Кто бы ни взялся внимательно вникнуть в эту часть духовного состояния тогдашнего советского общества, он был бы одновременно и восхищён, и разочарован его содержанием. Наряду с точными и наглядными указками на несовершенства государственного правления, повседневного быта, привычек, на возможные решения многих проблем в анекдотах сверх меры присутствовал неуёмный шовинизм, какого в достатке было ещё до событий 1917 года. Он перешёл в новую эпоху, существенно обновившись и расширив свои рамки за счёт текущего фактажа. На этот раз более всего в нём замечалось язвительности и зла, причём далеко не безадресного. Сейчас многие задаются вопросом: как получилось, что в своей стране, где народом будто бы никогда не прерывалось культивирование милосердия и толерантности, мы имеем пышные бутоны и даже готовые, составленные букеты национализма? Винить тут одни власти – и неверно, и нечестно. В устных анекдотах времени застоя народ, что называется, от себя говорил об этнических элементах без обиняков и при этом опускался до самых крайних низин спесивости и бестактности. На фоне массового любования всем, касавшимся русских, выдавались изощрённые оскорбляющие экивоки в сторону этносов, находившихся и далеко, и совсем рядом. Доставалось американцам, англичанам, французам, немцам, грузинам, татарам, китайцам, неграм, но, пожалуй, больше всего – евреям, украинцам, армянам и чукчам. Какие были основания чуть ли не во всех армянах-мужчинах усматривать гомосексуалистов? Или – отдавать на откуп армянскому радио скабрезные издевательские вопросы и ответы на них? А для чего то и дело высмеивали умственную, интеллектуальную недостаточность, будто бы присущую чукчам? Кроме чисто национального арсенала, задиравшего и глубоко оскорблявшего нации и народности, имели хождение анекдоты о личностях. Например, о Чапаеве и его соратниках.
Что тут было целью?
Если вспомнить, как рассматривали тему социального зла и сострадания наши писатели-классики, то уже у них эти составляющие нравственности имели заметную примесь высокомерия над нерусскими. Кого мы называем автором изречения, где утверждается, что там, где нашему – хорошо, немцу или англичанину – смерть? Его более молодой современник Гоголь на этот счёт также выражался далеко не скромнее. Хотя подобные экивоки воспринимались больше, может быть, как шуточные или полушутливые, но вот что касается еврейства, то уже и во времена Пушкина представителей этого народа не считалось зазорным обзывать жидами. И не только в устной форме, а и в художественных произведениях, не исключая пушкинских. Нам тут не терпелось даже погордиться: вот мы какие! Позже Горький, хотя он также часто плёлся в аналогичном небрежении к инородцам, тем не менее честно обращал внимание на исходившую отсюда злобность окружавших его людей, большей частью одной с ним нации, злобность какую-то совершенно немотивированную, переходящую в потребность причинения физической боли первому встречному и прямо сейчас. Почувствовать, насколько значительным было такое явление в царской империи, нетрудно, читая рассказы указанного писателя о его странствиях по Руси в молодые годы, в частности, рассказ «На соли».

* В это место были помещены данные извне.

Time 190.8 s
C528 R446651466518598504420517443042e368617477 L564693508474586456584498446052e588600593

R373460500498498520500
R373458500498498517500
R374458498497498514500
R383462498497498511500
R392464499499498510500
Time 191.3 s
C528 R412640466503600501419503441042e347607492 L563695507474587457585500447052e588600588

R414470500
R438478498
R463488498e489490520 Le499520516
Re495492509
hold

Оскорбления других помогали, может быть, прочнее удерживаться на своей почве, подобно тому, как, по уверениям умников даже с учёными степенями, в случаях стрессов этому способствует настоящая, отборная матерщина. То, что мат был неотделим от анекдота, заставляет склоняться именно к мысли об укорении так называемой титульной нацией в собственных бедах кого-то, кроме себя. Это – наихудшее из того, что является ментальностью русских, особенностью, которая появилась отнюдь не из-за вывертов советизма и не может не вызывать стойкой ответной неприязни. Она пришла из глубины прошлого и в принципе неустраняема, как бы взвешенно и вежливо тут ни объясняться.
Как способ воспламенения взаимной неприязни, анекдот системно разводил нерусских по разным углам. Но одновременно он их ещё брал и в союзники, что явно было новинкой. Объяснялось это несложно. Ведь по своей главнейшей функции он у себя в отчизне служил единству, единению. Союзниками становились все нерусские, когда они сами рядились в тогу шовинистов, так сказать, от лица титульной нации. Стыдливо пряча свои обиды, возникавшие от получаемых оскорблений, они совершенно легко рассказывали всем пакости насчёт таких же униженных, как сами, а иногда и прямо о себе. Этот род угодничества и услужения был поразителен тем, что проявлялся добровольно, безо всякого принуждения и, казалось, даже вовсе без причин. Здесь, конечно, присутствовал элемент испорченной общей, служебной или корпоративной этики, некие другие основания. Но о таких тонкостях никто из униженных рассуждать не брался. Стыд всё глубже загоняли себе вовнутрь, а рабская преданность, которой титульники ни открыто, ни исподволь никогда ни от кого не требовали, выставлялась напоказ, как весомое достоинство, как знак желания пощекотать слабых и, значит, также себя той же дубиной. Что же до главных носителей шовинизма, «старших братьев», то, имея столь странную, почти как собачью поддержку, они могли уже донимать «иных» своим выдуманным превосходством с какой угодно степенью изощрённости и как бы не видя здесь ничего плохого.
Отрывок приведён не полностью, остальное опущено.